E’ sceso a ridosso di 1,06 e la debolezza di fondo rimane. Il cambio euro-dollaro si è così portato ai minimi da sei mesi. Bisogna tornare indietro al marzo scorso per trovare valori così bassi. Erano le settimane della temuta crisi bancaria deflagrata negli Stati Uniti. Stavolta, c’entra quella che in gergo definiamo la “divergenza monetaria”. A differenza della Banca Centrale Europea (BCE) della scorsa settimana, la Federal Reserve non ha alzato i tassi di interesse ieri, lasciandoli invariati al range di 5,25-5,50%.
Aumenta divergenza monetaria attesa tra FED-BCE
Il cambio euro-dollaro arretra, dunque, perché nel medio termine il mercato si aspetta che i tassi americani resteranno più alti di quelli nell’Eurozona. Il T-bond a 2 anni offre oggi il 5,16% contro il 3,28% del Bund di pari durata. Lo spread tra i due sfiora i 190 punti base o 1,90%. A luglio, quando il cross era salito fino a 1,1250, il differenziale di rendimento giaceva sotto 160 punti o 1,60%.

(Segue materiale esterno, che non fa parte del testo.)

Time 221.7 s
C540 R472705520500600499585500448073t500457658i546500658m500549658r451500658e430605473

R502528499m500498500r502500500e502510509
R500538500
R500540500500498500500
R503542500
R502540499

Guardando ai futures, notiamo che il mercato si aspetta con probabilità del 45% che la FED alzi i tassi un’ultima volta entro quest’anno e li tagli solamente di 2-3 volte per lo 0,25% ciascuno entro il 2024. Invece, la BCE avrebbe smesso di alzare i tassi e li taglierebbe un paio di volte per lo 0,25% ciascuno entro dicembre dell’anno prossimo.
Ad impattare sulle previsioni e, dunque, anche sul cambio euro-dollaro, vi sono le divergenti prospettive macroeconomiche a medio termine. Mentre l’Eurozona rischia di entrare in recessione e, in ogni caso, esibisce un’attività economica molto debole, gli Stati Uniti continuano a crescere, sebbene rallenterebbero il passo nei prossimi trimestri.
Su cambio euro-dollaro pesa economia
Aggiungiamo le solite criticità riguardanti l’Eurozona: venti economie con altrettante politiche fiscali e una politica monetaria comune. Difficilissimo per la BCE non tenere conto del differente impatto delle sue decisioni sui diversi bilanci statali. La stretta colpisce più duramente i paesi molto indebitati e rischia di riportare in auge le tensioni del 2011 con l’esplosione degli spread. Allora, posero fine al tentativo di alzare i tassi dopo i maxi-tagli decisi per reagire alla crisi finanziaria del 2008-’09.
Infine, un cambio euro-dollaro eccessivamente debole è una pessima notizia proprio per la BCE. Esso innalza il costo dei beni importati, specie di materie prime come il petrolio, riducendo l’efficacia delle sue azioni per combattere l’inflazione. E con un Brent che viaggia sopra 90 dollari al barile, il rischio sta diventando sempre più palpabile. Ragione per cui dovremmo fare attenzione a considerare conclusa la stretta di Francoforte.